The Sorcerer can task the magic to save a village from a dragon because he sees the suffering of the villagers and guides the magic toward that task, setting the parameters, the process, and the goal. He mentors the magic and gives it direction and purpose, locating it within a wider context. If he is wise, then he will use his Apprentice wisely, trusting him with a part of that quest once he is sure the young mouse understands the risk and responsibility that comes with it.
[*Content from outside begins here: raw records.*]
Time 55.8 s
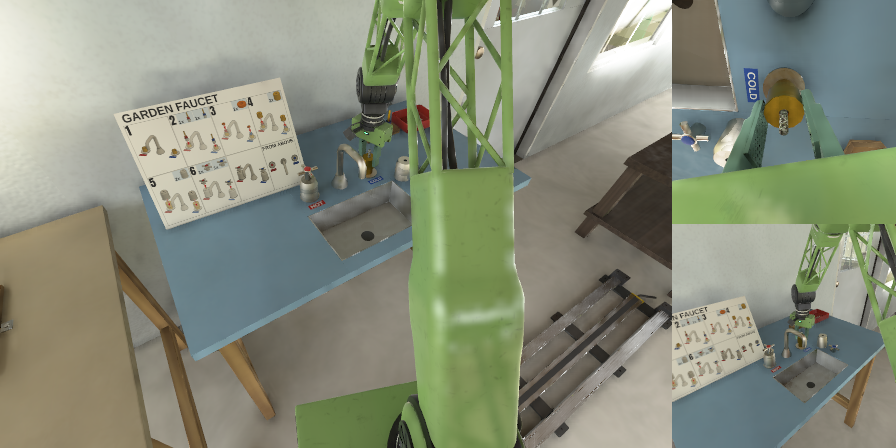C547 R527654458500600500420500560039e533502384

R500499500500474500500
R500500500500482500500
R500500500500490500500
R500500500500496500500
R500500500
Mayer and colleagues (2025) studied entry-level consultants navigating the arrival of AI and found that these workers are fighting back against obsolescence by recrafting their roles to use more judgment and experience more connection with the company. They are taking themselves back down the path toward where junior employees used to be.
They are also engaging in what the researchers call “signal crafting,” using AI to frame their work in ways which highlight the value of their work and their contribution to company goals.
Apprentices are no longer cleaning the floors; they are overhauling the workplace and then using AI to make sure the Sorcerers notice what they have done. They are refusing to be demoted to custodians of the broom cupboard.
General George S. Patton said: “Never tell people how to do things. Tell them what to do and they will surprise you with their ingenuity” (Patton, 1947).
I’m not worried that AI will take everyone’s jobs. I’m hoping to see the ingenuity of a new generation of Apprentices.
References
- Duncker, K. (1945). On problem solving. Psychological Monographs, 58(5), 1–113. https://doi.org/10.1037/h0093599
- Dukas, P. (1897). L’apprenti sorcier [Symphonic poem]. A. Durand & Fils.
- Goethe, J. W. von. (1798). Der Zauberlehrling [The sorcerer’s apprentice]. In F. Schiller (Ed.), Musen-Almanach für das Jahr 1798. Vieweg. (Original work composed 1797)
- Green, F., & Henseke, G. (2016). The changing graduate labour market: Analysis using a new indicator of graduate jobs. IZA Journal of Labor Policy, 5, Article 14. https://doi.org/10.1186/s40173-016-0070-0
- Lave, J., & Wenger, E. (1991). Situated learning: Legitimate peripheral participation. Cambridge University Press.
- Lichtenberg, N. (2026, April 4). A Yale economist says AGI won’t automate most jobs — because they’re not worth the trouble. Fortune. https://fortune.com/2026/04/04/ai-jobs-future-not-important-enough-to-be-automated-yale/
- Mayer, A.-S., Mousavi Baygi, R., & Buwalda, R. (2025). Generation AI: Job crafting by entry-level professionals in the age of generative AI. Business & Information Systems Engineering, 67(5), 595–613. https://doi.org/10.1007/s12599-025-00959-x
- Morozov, E. (2013). To save everything, click here: The folly of technological solutionism. PublicAffairs.
- OpenAI. (2022, November 30). Introducing ChatGPT. https://openai.com/index/chatgpt/
- Patton, G. S. (1947). War as I knew it. Houghton Mifflin.
- Restrepo, P. (2025). We won’t be missed: Work and growth in the AGI world (NBER Working Paper No. 34423). National Bureau of Economic Research. https://doi.org/10.3386/w34423
- Walt Disney Productions. (1940). Fantasia [Film]. RKO Radio Pictures.